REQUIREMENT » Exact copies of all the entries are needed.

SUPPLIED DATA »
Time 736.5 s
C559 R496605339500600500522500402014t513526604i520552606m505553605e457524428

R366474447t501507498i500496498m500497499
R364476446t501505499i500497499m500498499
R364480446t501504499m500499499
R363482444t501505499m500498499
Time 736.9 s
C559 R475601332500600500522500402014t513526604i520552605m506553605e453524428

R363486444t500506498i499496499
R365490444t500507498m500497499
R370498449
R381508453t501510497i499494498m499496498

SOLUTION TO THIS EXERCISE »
Time 736.5 s
C559 R496605339500600500522500402014t513526604i520552606m505553605e457524428

R366474447t501507498i500496498m500497499
R364476446t501505499i500497499m500498499
R364480446t501504499m500499499
R363482444t501505499m500498499
Time 736.9 s
C559 R475601332500600500522500402014t513526604i520552605m506553605e453524428

R363486444t500506498i499496499
R365490444t500507498m500497499
R370498449
R381508453t501510497i499494498m499496498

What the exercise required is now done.